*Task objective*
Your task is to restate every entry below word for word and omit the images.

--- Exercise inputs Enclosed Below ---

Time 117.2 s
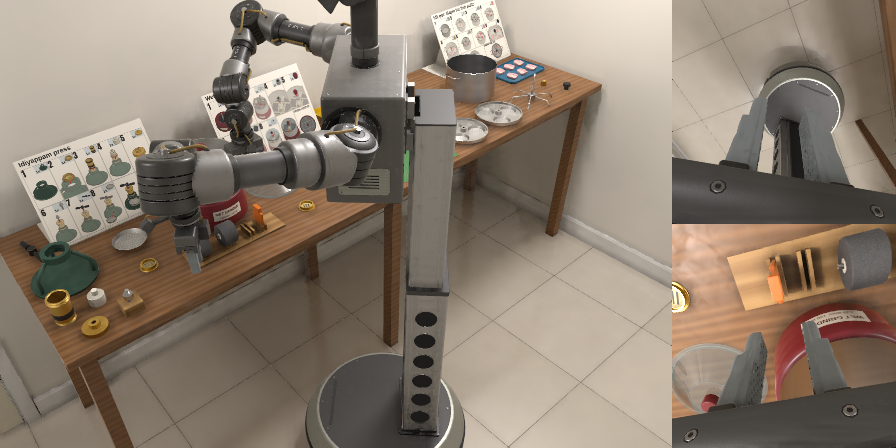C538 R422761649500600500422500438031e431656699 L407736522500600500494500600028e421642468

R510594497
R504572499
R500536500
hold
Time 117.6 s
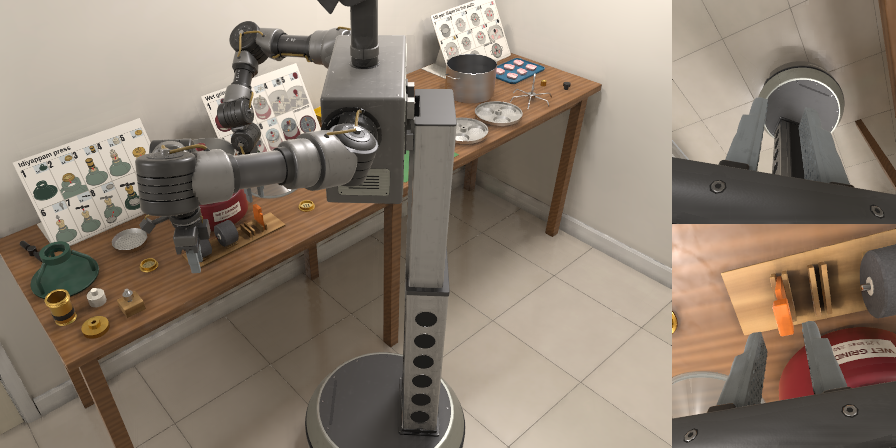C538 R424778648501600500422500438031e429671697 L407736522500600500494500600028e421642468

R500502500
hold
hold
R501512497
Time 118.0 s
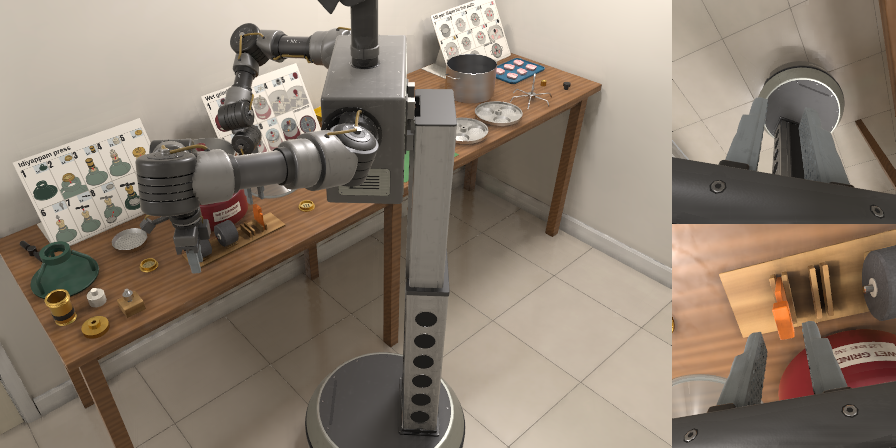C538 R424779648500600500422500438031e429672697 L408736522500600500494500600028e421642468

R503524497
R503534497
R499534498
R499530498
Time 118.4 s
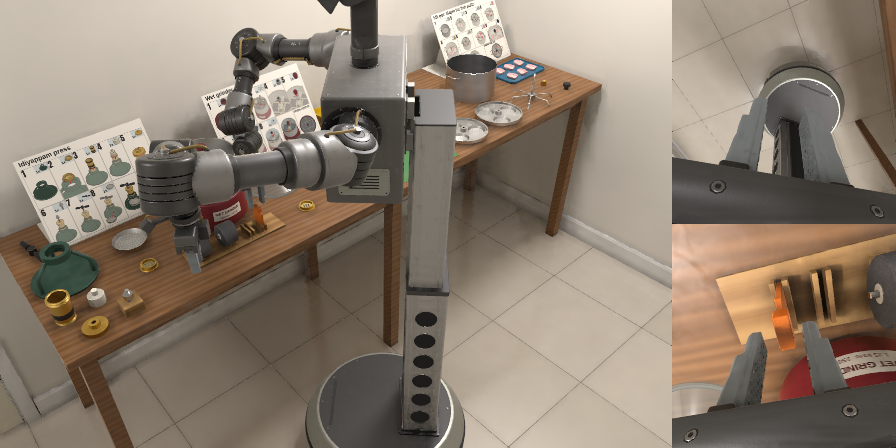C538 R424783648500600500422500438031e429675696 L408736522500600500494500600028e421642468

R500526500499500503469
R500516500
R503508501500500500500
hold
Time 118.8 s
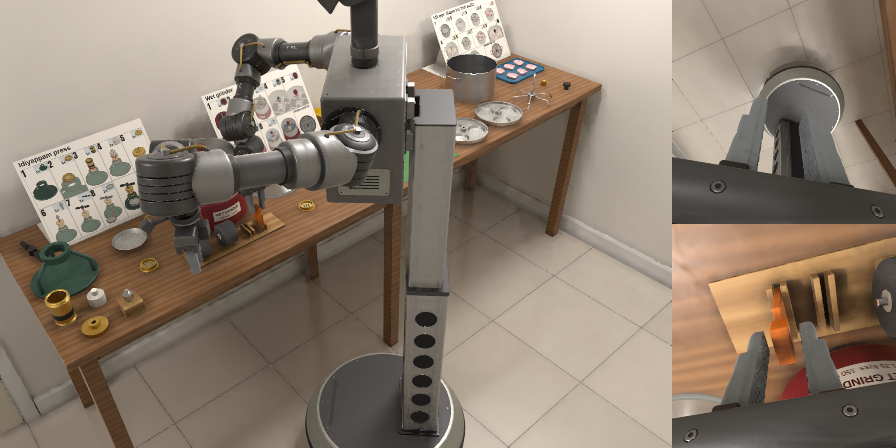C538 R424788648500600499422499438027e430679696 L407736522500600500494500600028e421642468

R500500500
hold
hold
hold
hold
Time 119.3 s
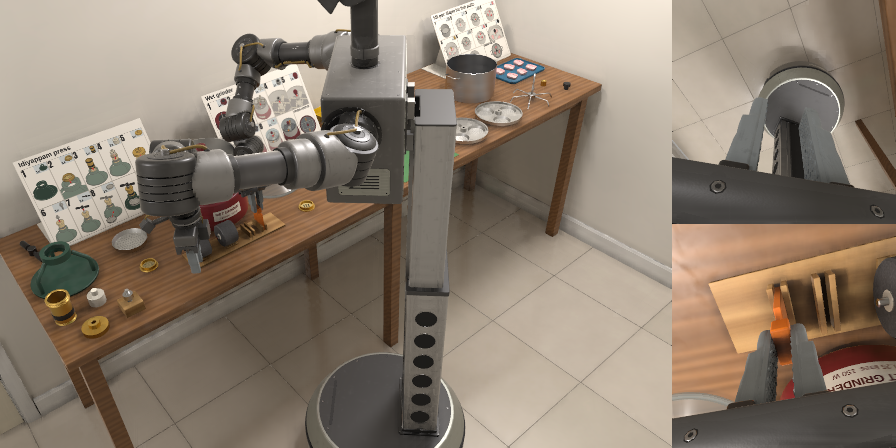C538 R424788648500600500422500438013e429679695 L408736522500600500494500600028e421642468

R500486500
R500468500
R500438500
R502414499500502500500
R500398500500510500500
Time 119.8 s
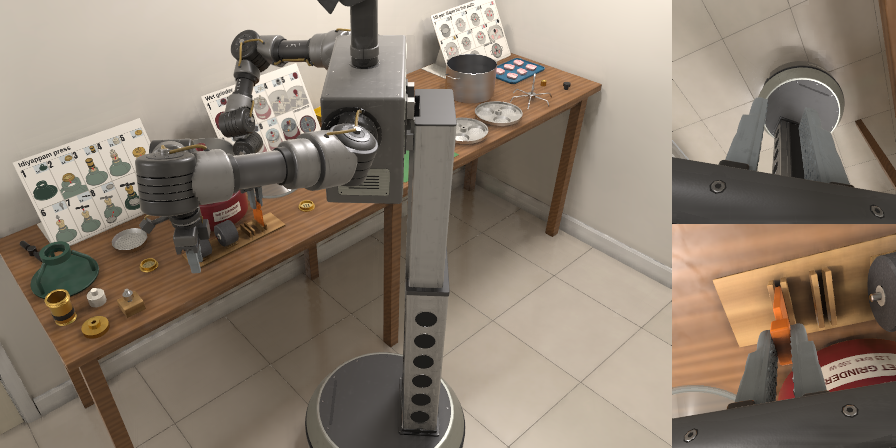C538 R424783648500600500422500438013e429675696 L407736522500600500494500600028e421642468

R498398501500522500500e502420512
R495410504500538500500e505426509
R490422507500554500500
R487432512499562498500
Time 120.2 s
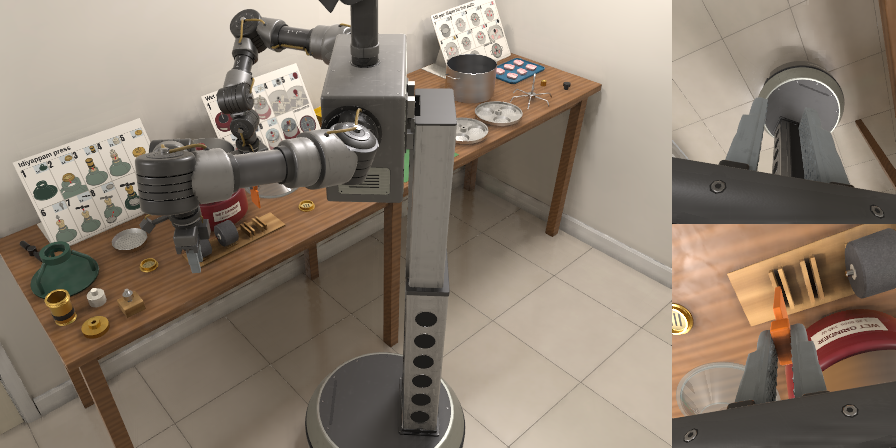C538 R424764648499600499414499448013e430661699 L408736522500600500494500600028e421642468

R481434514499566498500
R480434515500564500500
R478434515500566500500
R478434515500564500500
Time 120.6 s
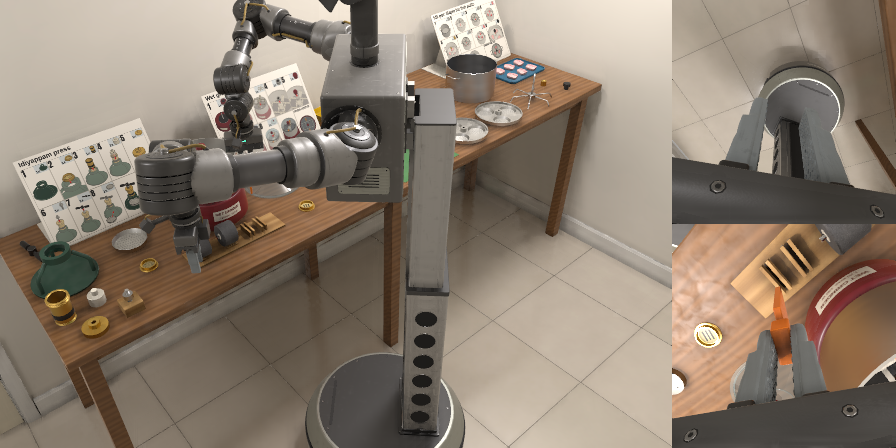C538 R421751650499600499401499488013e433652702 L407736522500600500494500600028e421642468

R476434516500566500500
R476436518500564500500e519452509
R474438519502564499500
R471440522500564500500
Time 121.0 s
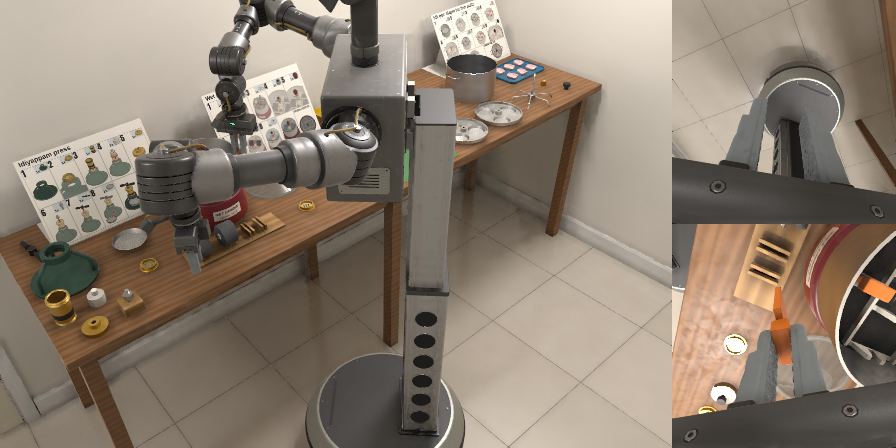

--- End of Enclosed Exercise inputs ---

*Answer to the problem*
Time 117.2 s
C538 R422761649500600500422500438031e431656699 L407736522500600500494500600028e421642468

R510594497
R504572499
R500536500
hold
Time 117.6 s
C538 R424778648501600500422500438031e429671697 L407736522500600500494500600028e421642468

R500502500
hold
hold
R501512497
Time 118.0 s
C538 R424779648500600500422500438031e429672697 L408736522500600500494500600028e421642468

R503524497
R503534497
R499534498
R499530498
Time 118.4 s
C538 R424783648500600500422500438031e429675696 L408736522500600500494500600028e421642468

R500526500499500503469
R500516500
R503508501500500500500
hold
Time 118.8 s
C538 R424788648500600499422499438027e430679696 L407736522500600500494500600028e421642468

R500500500
hold
hold
hold
hold
Time 119.3 s
C538 R424788648500600500422500438013e429679695 L408736522500600500494500600028e421642468

R500486500
R500468500
R500438500
R502414499500502500500
R500398500500510500500
Time 119.8 s
C538 R424783648500600500422500438013e429675696 L407736522500600500494500600028e421642468

R498398501500522500500e502420512
R495410504500538500500e505426509
R490422507500554500500
R487432512499562498500
Time 120.2 s
C538 R424764648499600499414499448013e430661699 L408736522500600500494500600028e421642468

R481434514499566498500
R480434515500564500500
R478434515500566500500
R478434515500564500500
Time 120.6 s
C538 R421751650499600499401499488013e433652702 L407736522500600500494500600028e421642468

R476434516500566500500
R476436518500564500500e519452509
R474438519502564499500
R471440522500564500500
Time 121.0 s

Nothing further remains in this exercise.